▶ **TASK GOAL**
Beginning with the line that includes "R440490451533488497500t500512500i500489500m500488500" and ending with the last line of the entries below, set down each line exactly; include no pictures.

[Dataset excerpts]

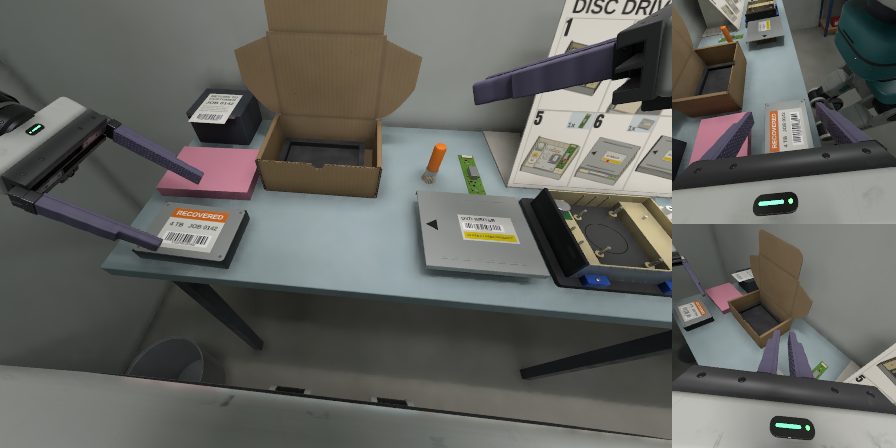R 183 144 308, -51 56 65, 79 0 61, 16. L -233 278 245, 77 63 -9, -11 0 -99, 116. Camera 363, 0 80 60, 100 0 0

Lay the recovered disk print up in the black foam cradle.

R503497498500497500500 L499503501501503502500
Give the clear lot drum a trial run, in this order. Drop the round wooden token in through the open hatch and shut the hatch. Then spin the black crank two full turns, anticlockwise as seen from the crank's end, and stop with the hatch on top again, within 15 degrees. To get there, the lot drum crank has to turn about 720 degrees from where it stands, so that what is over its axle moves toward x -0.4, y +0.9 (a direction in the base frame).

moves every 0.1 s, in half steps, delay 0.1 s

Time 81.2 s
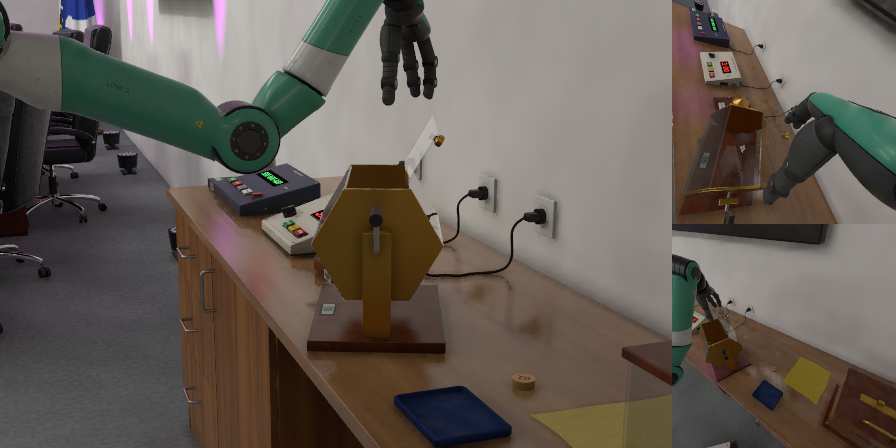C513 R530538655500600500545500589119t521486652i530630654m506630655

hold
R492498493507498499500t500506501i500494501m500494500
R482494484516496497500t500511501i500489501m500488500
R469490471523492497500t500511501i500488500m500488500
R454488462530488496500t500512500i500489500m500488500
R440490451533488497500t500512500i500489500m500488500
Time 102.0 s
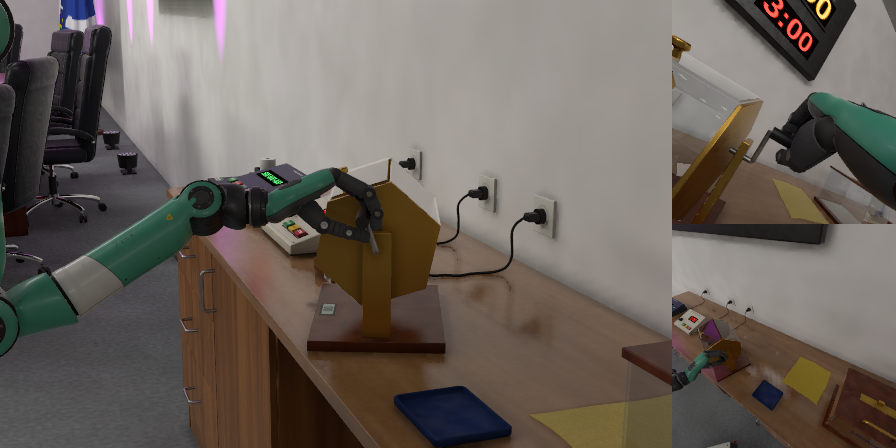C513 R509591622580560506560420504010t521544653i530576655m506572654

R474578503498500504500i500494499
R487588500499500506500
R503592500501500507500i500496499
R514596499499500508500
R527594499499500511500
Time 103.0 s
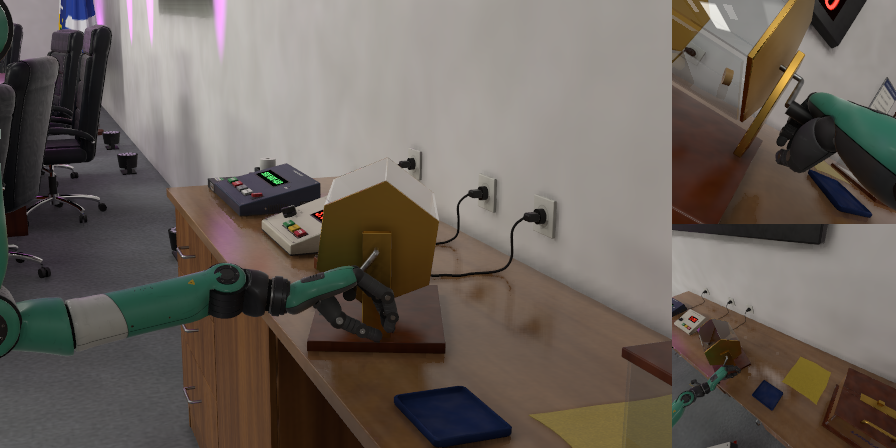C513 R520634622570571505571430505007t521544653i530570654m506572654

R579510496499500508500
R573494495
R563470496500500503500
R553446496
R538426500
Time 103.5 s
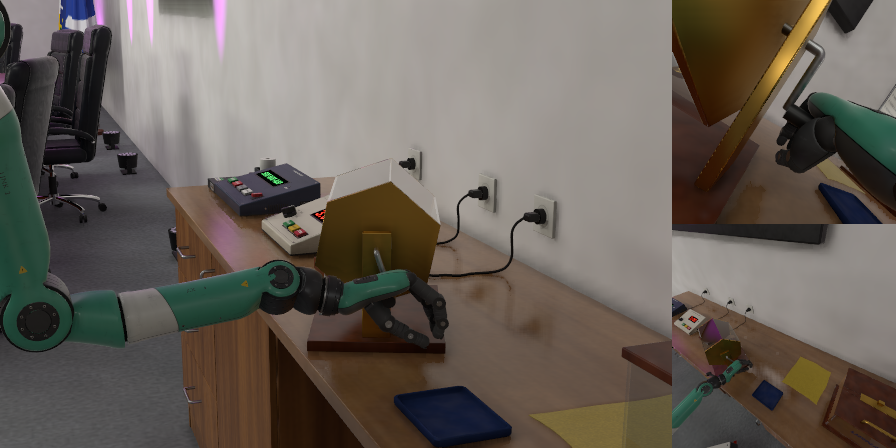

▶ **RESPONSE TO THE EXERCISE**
R440490451533488497500t500512500i500489500m500488500
Time 102.0 s
C513 R509591622580560506560420504010t521544653i530576655m506572654

R474578503498500504500i500494499
R487588500499500506500
R503592500501500507500i500496499
R514596499499500508500
R527594499499500511500
Time 103.0 s
C513 R520634622570571505571430505007t521544653i530570654m506572654

R579510496499500508500
R573494495
R563470496500500503500
R553446496
R538426500
Time 103.5 s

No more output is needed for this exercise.